When highly saline water is consumed, the body attempts to dilute the excess sodium in the bloodstream, a condition known as hypernatremia. To achieve this dilution, the body pulls water from its own cells and tissues. This results in paradoxical dehydration, where the act of drinking water paradoxically makes the person more dehydrated.
Symptoms of severe hypernatremia include excessive thirst, confusion, muscle twitching, and even seizures. In a survival situation where dehydration is already a concern, consuming saltwater accelerates fluid loss and places an immense strain on the kidneys. This stress can lead to kidney failure and, in extreme cases, be fatal, as the body cannot maintain the delicate fluid balance required for organ function.
The Proper Method for Purification: Distillation
The only method that uses heat to successfully remove salt and other non-volatile minerals from water is distillation. The core principle of distillation is identical to that of boiling: heating the water until it evaporates into pure steam. The difference is that distillation involves a mechanism to capture and condense that pure steam back into a liquid form in a separate container.

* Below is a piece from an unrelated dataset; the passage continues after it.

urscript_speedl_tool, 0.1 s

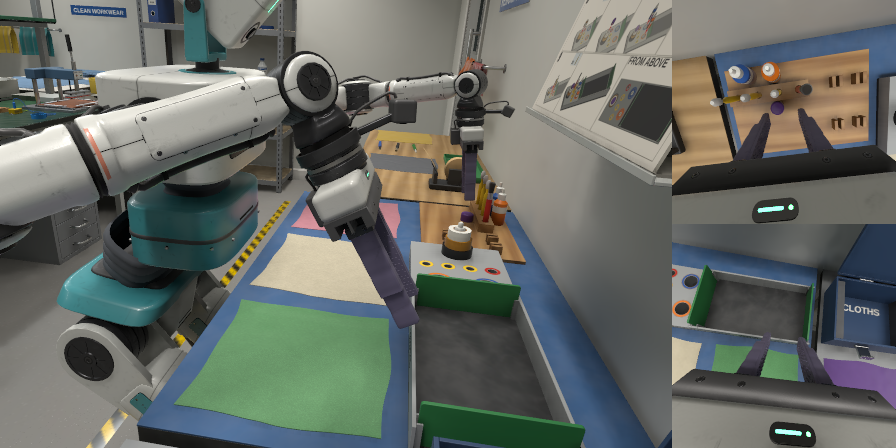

The process involves heating the saltwater in one container, forcing the water to change phase into a gaseous state, leaving all the dissolved solids behind. This water vapor, which is pure H₂O, is then directed into a cooling area where it condenses back into fresh, drinkable water. This condensed water is free from salt, heavy metals, and biological contaminants.
In an emergency, a simple distillation setup can be improvised using common materials. One low-tech method involves placing a pot of saltwater on a heat source, covering it with a lid that is angled to allow the steam to collect and drip, or using a tube to direct the steam into a separate, cool container. Another common technique is the solar still, which uses the sun’s energy, a sheet of plastic, and a collection cup to create a closed, passive distillation system. While these emergency methods may yield only small amounts, they produce water that is safe for consumption, unlike the highly concentrated, dangerous liquid left behind from simple boiling.